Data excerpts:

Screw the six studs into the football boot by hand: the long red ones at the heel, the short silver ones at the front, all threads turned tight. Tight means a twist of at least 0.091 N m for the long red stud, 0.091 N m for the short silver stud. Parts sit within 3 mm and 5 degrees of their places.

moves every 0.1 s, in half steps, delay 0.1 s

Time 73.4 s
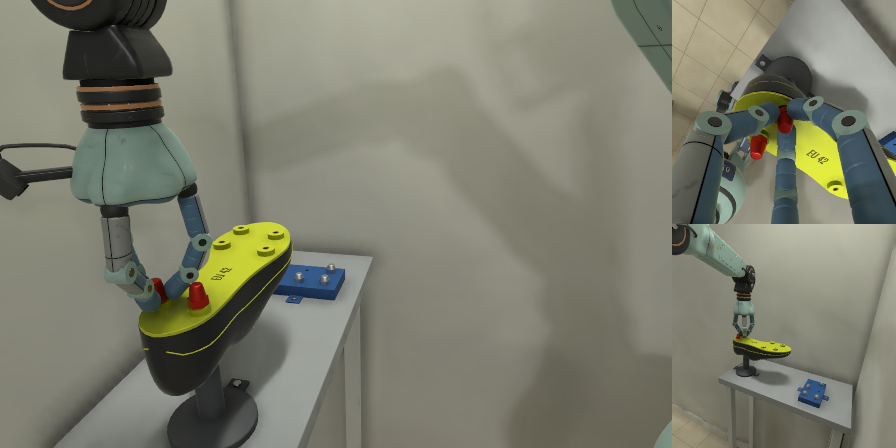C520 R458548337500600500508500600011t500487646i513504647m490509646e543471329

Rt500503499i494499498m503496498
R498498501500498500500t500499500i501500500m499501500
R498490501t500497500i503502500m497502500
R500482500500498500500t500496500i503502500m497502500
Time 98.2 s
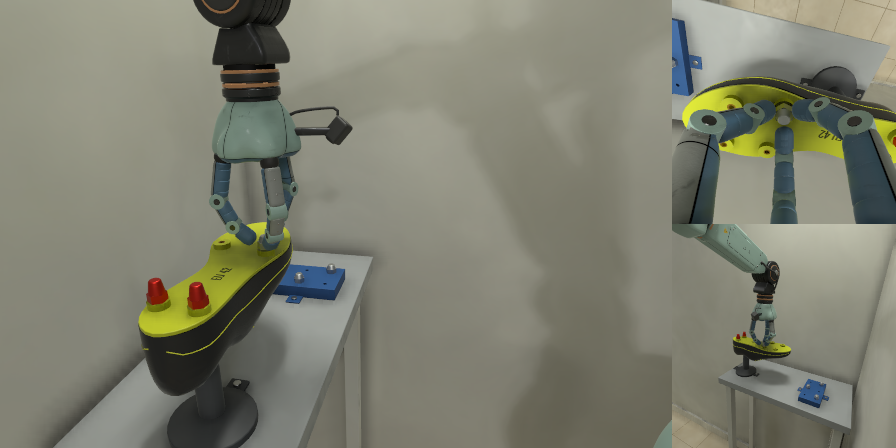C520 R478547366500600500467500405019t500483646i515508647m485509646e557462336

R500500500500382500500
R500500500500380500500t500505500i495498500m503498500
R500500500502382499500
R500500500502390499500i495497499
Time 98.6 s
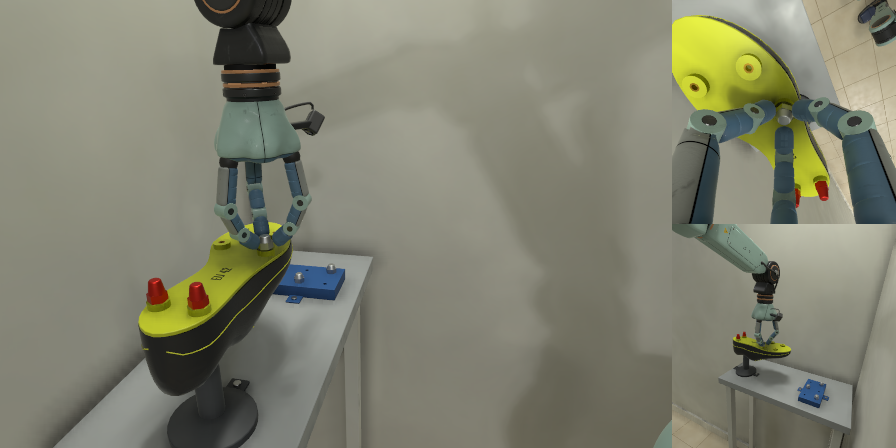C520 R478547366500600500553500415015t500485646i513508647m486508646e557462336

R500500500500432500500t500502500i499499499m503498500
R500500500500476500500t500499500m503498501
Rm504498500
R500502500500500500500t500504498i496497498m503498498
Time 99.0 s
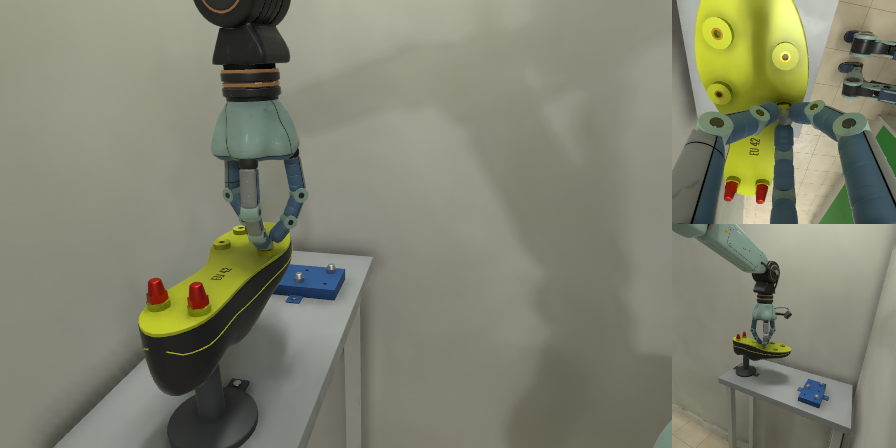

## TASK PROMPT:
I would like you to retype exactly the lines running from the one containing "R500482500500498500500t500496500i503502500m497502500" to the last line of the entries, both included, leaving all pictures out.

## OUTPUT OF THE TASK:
R500482500500498500500t500496500i503502500m497502500
Time 98.2 s
C520 R478547366500600500467500405019t500483646i515508647m485509646e557462336

R500500500500382500500
R500500500500380500500t500505500i495498500m503498500
R500500500502382499500
R500500500502390499500i495497499
Time 98.6 s
C520 R478547366500600500553500415015t500485646i513508647m486508646e557462336

R500500500500432500500t500502500i499499499m503498500
R500500500500476500500t500499500m503498501
Rm504498500
R500502500500500500500t500504498i496497498m503498498
Time 99.0 s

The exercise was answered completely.